Monday, February 6, 2012

More CDO-related Mischief: Former Credit Suisse Trader Charged with Falsifying Trading Books

By Olivia Wang, PhD

Last Tuesday we pointed out how Banc of America transferred at least $35 million of previous losses to unsuspecting investors in two of its CDO offerings. This story was further exposed by the New York Times’ reporter Gretchen Morgenson in her report on February 4, 2012 titled “A Wipeout That Didn’t Have to Happen”.

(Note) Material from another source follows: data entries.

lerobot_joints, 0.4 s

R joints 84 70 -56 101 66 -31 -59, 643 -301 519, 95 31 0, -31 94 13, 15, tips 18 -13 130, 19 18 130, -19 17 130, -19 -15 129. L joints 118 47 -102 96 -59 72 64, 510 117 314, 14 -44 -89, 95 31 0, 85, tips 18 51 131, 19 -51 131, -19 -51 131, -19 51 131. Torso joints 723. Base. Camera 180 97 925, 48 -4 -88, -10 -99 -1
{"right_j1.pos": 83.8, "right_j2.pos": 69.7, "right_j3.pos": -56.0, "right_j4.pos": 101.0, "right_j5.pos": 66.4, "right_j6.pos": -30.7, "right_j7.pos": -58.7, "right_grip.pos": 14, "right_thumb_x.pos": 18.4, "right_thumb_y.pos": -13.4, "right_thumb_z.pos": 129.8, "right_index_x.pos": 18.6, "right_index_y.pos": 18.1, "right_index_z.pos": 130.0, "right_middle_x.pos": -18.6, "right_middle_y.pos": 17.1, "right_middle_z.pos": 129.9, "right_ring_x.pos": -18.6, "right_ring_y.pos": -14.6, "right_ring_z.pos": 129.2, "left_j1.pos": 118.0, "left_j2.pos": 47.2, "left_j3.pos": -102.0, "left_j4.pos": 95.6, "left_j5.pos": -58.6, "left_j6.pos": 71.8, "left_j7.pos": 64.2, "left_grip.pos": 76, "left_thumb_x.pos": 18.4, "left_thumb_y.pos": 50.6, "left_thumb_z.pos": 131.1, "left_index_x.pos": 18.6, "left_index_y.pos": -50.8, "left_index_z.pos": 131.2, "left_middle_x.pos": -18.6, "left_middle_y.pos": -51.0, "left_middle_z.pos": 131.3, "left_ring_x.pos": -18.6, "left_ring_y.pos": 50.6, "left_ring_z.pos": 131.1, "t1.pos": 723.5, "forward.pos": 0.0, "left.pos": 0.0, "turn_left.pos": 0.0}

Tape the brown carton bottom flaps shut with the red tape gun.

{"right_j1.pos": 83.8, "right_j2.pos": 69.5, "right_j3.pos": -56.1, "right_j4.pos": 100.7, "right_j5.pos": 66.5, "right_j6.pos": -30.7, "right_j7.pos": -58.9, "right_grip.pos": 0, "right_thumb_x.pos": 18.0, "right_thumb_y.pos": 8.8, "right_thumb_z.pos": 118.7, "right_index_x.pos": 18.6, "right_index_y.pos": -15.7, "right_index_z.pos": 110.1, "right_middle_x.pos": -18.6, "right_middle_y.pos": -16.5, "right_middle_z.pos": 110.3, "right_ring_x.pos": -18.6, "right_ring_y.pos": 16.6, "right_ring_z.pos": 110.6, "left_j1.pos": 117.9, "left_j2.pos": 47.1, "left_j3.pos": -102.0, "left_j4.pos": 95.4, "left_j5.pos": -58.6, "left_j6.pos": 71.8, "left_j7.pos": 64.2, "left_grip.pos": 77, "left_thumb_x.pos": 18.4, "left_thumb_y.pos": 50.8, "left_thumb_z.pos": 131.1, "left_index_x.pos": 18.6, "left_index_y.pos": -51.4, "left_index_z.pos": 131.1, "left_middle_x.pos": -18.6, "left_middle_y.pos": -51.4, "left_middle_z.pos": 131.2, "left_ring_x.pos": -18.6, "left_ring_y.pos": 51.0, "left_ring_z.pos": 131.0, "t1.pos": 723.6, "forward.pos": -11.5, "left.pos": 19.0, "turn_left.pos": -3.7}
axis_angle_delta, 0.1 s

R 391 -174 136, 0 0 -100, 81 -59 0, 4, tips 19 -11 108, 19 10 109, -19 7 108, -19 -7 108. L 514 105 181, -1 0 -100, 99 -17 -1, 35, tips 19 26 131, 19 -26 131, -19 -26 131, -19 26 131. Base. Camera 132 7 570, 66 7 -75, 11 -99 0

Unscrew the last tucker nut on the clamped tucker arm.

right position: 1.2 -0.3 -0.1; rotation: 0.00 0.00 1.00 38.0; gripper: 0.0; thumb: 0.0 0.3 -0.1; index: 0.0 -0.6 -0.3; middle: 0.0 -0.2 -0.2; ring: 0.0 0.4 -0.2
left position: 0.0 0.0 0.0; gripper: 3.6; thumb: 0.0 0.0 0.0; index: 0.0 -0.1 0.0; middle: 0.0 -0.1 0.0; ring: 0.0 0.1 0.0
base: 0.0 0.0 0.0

Also in last week, the ex-global head of Credit Suisse Group AG’s CDO business, Kareem Serageldin, was charged in Federal Court by the Manhattan District Attorney for overstating the value of mortgage-related CDOs. On the same day, the SEC filed a Complaint against Mr. Serageldin and three others alleging that they falsely priced the bonds held in their CDO portfolios in order to protect their end-of-year bonuses. This fraudulent behavior led to a write-down of approximately $1.3 billion -- about half of the massive write-downs announced by Credit Suisse’s in March 2008 on asset-backed securities. In total Credit Suisse wrote down $2.65 billion due to “mismarkings” of trading books. One can’t help but wonder: how many other frauds are being perpetrated in CDOs?

After being widely cited as fuel for the housing bubble and for exacerbating the 2008 financial crisis, the new issuances of CDOs dropped significantly. The following graph shows the issuance of new CDOs from 2000 to 2011 compiled (link opens xls file) by Securities Industry and Financial Markets Association.

 Although the amount of new issuance dropped from its peak level of $456 billion in 2006 to just $4 billion in 2009, there was a moderate rebound in new CDO issues in 2011. In 2001 $14 billion of structured finance CDOs (including Residential MBSs, Commercial MBSs, Asset Backed Securities, Credit Default Swaps and other types of securitized products) were issued. The following figure shows the composition of issuance of CDOs in 2011 by the underlying collateral type.

It is still too early to say whether there will be a comeback in the CDO market in the near future, but the continuing litigation involving potential fraudulent behavior in the CDO market definitely teach us one lesson: more oversight will be necessary for CDOs to become trustworthy investment tools.